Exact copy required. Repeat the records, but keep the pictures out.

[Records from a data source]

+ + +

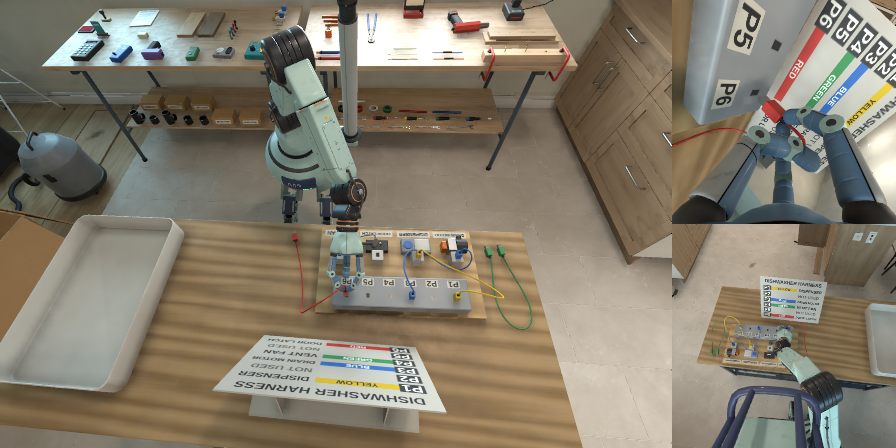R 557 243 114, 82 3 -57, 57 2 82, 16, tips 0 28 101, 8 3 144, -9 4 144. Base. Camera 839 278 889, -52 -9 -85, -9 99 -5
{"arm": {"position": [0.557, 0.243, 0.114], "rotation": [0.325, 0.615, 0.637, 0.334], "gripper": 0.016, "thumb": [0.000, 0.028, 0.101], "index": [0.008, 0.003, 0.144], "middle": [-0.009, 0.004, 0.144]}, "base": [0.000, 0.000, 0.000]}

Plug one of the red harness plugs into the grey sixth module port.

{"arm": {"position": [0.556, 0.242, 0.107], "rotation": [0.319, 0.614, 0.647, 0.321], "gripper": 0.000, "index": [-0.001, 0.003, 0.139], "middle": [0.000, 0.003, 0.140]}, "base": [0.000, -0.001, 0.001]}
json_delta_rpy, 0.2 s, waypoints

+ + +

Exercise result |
R 557 243 114, 82 3 -57, 57 2 82, 16, tips 0 28 101, 8 3 144, -9 4 144. Base. Camera 839 278 889, -52 -9 -85, -9 99 -5
{"arm": {"position": [0.557, 0.243, 0.114], "rotation": [0.325, 0.615, 0.637, 0.334], "gripper": 0.016, "thumb": [0.000, 0.028, 0.101], "index": [0.008, 0.003, 0.144], "middle": [-0.009, 0.004, 0.144]}, "base": [0.000, 0.000, 0.000]}

Plug one of the red harness plugs into the grey sixth module port.

{"arm": {"position": [0.556, 0.242, 0.107], "rotation": [0.319, 0.614, 0.647, 0.321], "gripper": 0.000, "index": [-0.001, 0.003, 0.139], "middle": [0.000, 0.003, 0.140]}, "base": [0.000, -0.001, 0.001]}
json_delta_rpy, 0.2 s, waypoints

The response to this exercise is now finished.